This meeting was held over Zoom and was recorded. The packet for the meeting can be viewed here

Present: All Planning Board members. Andrew MacDougall joined at 7:45 p.m.

Staff: Christine Brestrup, Planning Director, and Pam Field-Sadler, Assistant 

Developing A Solar Bylaw For Amherst
Chair Doug Marshall stated that this discussion was a first conversation on the topic of a solar bylaw. The Planning Board invited Dwayne Breger, Director of the UMass Clean Energy Extension, and Steve Roof from the town’s Energy and Climate Action Committee (ECAC) and a Professor of Earth and Environmental Science at Hampshire College. In addition, the packet for this meeting contains a lengthy letter from the ECAC on page 26, a sample bylaw from the Massachusetts Department of Energy Resources, and examples of solar bylaws from Shutesbury and Belchertown. Town Councilor Pat DeAngelis (District 2) also developed a draft bylaw that is included in the packet.

Roof and Breger thought the town should do a solar siting study before creating a bylaw. Breger said that UMass is starting to do its own study and is willing to work with the town. Roof said the town needs to know how much solar it needs to meet its climate action goals and to develop an inventory of possible sites that are not restricted wetlands, heritage sites, or land under agricultural or forestry protection. He said that most of Amherst’s forested land is protected from solar development. He said information on potential sites could be gathered by GIS (geographic information study). Public input needs to be encouraged as well.

Brestrup felt that in order to save time, it would be good to put together a framework for the text of the bylaw, but to leave out some of the specifications on size and location until the study is done. Most of the Planning Board agreed with her. Thom Long wanted the bylaw to specify how the town will regulate the use of private land for solar and the ability of residents to profit off of their land. Marshall felt it was important to have a conversation on where we want solar and where we don’t want it. State law does not allow “unreasonable” limits on solar development, unless it is damaging to health and the environment, but this law might be eased by pending legislation.

Janet McGowan asked if solar is “the” solution for reducing the use of fossil fuels in New England. She wondered about wind, geothermal, and hydro power. Roof replied that the Pioneer Valley is not a viable site for wind power, although the state might meet its climate goals largely by increasing off-shore wind farms. Geothermal is being used in Amherst, but has more limited utility than solar.

Brestrup said she is working with Sustainability Coordinator Stephanie Ciccarello to obtain funding for a solar study. Breger and Roof said they might be able to offer advice on a study or contribute a student intern from UMass.
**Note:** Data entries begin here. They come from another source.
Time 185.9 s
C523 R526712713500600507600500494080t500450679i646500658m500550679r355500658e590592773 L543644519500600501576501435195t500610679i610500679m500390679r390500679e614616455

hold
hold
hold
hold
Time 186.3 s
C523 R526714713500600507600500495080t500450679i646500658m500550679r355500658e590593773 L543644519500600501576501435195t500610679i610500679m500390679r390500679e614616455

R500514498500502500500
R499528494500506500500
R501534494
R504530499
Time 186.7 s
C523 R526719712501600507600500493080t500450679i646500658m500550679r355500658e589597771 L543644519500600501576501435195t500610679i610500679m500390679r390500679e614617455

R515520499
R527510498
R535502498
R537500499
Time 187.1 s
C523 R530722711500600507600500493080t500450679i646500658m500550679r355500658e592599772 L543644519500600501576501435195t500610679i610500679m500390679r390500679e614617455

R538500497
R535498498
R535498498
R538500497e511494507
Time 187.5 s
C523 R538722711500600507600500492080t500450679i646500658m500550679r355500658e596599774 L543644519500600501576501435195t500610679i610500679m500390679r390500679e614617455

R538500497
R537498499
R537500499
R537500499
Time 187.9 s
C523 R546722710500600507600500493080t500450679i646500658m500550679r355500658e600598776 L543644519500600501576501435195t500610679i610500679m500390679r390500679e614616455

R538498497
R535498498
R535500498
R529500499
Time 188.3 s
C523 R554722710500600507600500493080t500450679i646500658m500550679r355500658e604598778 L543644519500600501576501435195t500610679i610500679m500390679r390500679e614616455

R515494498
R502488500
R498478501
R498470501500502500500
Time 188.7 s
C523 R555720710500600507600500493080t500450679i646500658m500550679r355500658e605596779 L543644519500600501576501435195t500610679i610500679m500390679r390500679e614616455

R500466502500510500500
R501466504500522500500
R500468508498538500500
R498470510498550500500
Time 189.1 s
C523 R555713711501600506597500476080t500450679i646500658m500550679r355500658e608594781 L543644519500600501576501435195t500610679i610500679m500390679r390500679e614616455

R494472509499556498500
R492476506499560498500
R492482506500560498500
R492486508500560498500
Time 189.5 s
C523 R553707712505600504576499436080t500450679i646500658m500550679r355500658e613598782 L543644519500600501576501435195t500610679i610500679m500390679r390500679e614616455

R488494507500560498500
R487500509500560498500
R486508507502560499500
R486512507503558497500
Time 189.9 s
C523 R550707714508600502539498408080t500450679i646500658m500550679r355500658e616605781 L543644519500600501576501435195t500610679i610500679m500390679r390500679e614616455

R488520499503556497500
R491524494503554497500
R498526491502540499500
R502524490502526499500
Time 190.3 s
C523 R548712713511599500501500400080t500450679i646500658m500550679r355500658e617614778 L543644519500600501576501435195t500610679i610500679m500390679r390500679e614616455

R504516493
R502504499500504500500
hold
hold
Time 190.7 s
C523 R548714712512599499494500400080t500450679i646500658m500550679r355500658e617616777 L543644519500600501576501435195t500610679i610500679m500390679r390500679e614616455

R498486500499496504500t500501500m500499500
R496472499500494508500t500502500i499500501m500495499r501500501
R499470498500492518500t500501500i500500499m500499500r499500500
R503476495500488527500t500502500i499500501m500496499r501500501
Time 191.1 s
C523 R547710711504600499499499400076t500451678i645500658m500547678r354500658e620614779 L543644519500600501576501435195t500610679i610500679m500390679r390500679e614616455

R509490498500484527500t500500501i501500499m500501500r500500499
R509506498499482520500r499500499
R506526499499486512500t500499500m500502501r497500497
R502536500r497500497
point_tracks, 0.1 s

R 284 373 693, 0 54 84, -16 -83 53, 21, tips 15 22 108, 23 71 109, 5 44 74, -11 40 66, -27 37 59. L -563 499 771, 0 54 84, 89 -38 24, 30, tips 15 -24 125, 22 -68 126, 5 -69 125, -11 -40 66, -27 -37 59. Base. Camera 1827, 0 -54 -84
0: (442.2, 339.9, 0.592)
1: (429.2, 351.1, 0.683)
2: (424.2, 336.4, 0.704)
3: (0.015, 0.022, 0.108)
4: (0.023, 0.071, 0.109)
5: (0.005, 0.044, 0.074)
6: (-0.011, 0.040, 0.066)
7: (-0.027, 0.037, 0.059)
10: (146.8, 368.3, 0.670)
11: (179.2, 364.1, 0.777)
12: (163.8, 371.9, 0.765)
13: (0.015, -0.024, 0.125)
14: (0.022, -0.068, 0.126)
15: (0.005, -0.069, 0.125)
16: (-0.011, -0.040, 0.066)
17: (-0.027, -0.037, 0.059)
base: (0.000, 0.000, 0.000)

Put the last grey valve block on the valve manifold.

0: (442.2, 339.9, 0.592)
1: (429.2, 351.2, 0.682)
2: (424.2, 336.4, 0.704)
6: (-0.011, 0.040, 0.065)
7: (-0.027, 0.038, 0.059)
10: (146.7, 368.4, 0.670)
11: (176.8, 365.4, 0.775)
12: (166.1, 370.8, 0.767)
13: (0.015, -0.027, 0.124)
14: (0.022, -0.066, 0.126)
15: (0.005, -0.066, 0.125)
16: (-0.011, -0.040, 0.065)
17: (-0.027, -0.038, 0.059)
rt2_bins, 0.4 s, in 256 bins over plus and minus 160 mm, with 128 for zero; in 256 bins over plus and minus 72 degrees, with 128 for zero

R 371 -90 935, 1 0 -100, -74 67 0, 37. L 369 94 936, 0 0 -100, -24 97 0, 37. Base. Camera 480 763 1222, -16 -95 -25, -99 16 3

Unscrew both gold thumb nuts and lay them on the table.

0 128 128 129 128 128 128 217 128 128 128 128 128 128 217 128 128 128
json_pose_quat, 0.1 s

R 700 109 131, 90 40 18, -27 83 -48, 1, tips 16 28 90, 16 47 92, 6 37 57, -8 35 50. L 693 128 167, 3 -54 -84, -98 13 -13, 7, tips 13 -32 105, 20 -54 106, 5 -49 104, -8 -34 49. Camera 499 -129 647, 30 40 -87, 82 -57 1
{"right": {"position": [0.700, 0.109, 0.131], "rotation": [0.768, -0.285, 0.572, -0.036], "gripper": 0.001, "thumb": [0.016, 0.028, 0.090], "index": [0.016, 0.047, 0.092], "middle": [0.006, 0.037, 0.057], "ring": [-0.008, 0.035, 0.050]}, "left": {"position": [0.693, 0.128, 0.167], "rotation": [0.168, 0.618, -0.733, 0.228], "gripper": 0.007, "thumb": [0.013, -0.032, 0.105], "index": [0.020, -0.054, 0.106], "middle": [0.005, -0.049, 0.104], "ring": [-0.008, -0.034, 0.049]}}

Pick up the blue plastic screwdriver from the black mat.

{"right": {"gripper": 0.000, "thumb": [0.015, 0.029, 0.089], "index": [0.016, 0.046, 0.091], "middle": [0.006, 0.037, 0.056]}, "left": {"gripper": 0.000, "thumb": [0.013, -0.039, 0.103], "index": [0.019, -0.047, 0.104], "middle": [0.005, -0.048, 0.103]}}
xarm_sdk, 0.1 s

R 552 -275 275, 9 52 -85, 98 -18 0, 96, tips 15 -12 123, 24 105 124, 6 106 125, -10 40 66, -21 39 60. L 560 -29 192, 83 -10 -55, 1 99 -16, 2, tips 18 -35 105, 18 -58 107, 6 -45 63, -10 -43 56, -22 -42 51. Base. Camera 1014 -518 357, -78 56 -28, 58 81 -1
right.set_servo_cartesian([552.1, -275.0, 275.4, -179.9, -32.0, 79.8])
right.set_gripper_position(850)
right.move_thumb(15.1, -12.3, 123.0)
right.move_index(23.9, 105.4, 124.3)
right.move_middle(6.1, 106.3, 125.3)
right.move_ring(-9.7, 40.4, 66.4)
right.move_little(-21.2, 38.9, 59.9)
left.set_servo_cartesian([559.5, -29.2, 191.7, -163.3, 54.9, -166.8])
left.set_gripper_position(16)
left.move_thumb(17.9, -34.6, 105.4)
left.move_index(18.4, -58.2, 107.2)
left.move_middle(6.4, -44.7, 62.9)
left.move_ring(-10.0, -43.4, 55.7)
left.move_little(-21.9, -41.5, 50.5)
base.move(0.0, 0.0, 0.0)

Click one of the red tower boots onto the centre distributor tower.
Ciccarello suggested that the town form a Solar Bylaw Working Group consisting of members of ECAC, Planning Board members, and other residents with expertise in the field.

Public Comment
Paul Robinson voiced his disappointment that the Planning Board did not recommend a temporary moratorium on large scale ground mounted solar installations at its December 15, 2021 meeting. He disagreed with the assertion that a moratorium was “pointless because there are no projects currently in the pipeline” and noted that  a moratorium would be harmless if there are no projects in the pipeline. Michael Lipinski said he is “scratching his head” about how the Planning Board can support doing a solar siting study but not a moratorium on projects while the study is being done.

Michael DiChiara, a member of the Shutesbury Planning Board, recommended that the town differentiate between small- and large-scale solar projects, suggesting that small arrays of an acre or less could be approved without extensive hearings. Brian Katzman urged the town not to rush to cut down forests, but to use the built environment first. He pointed out that efficiency of solar arrays will improve over time, so more energy will be obtained from less area.

Jack Hirsch pointed out that solar arrays are temporary structures, built to last only 20–25 years. Sharon Weizenbaum felt residents’ voices were not heard in the discussion of the temporary moratorium and hopes their views will be taken into account in the development of the bylaw.

Janet Keller and Eric Bachrach spoke of the importance of protecting drinking water sources and private wells. Phil Rich stressed that a bylaw should include protection for abutters. Jenny Kallick encouraged the Planning Board to incorporate the land use principles in the Master Plan in the discussion of a bylaw. Renee Moss felt that “doing our fair share” should include taking care of our forests.

Ciccarello suggested that the town form a Solar Bylaw Working Group consisting of members of ECAC, Planning Board members, and other residents with expertise in the field. Lenore Bryck said that, given the complex ecosystems of forests, formulation of a solar bylaw should include input from ecologists, hydrologists, and other experts, in addition to those specializing in energy. She also said that a bylaw should consider effects of solar development on the region, not only the town.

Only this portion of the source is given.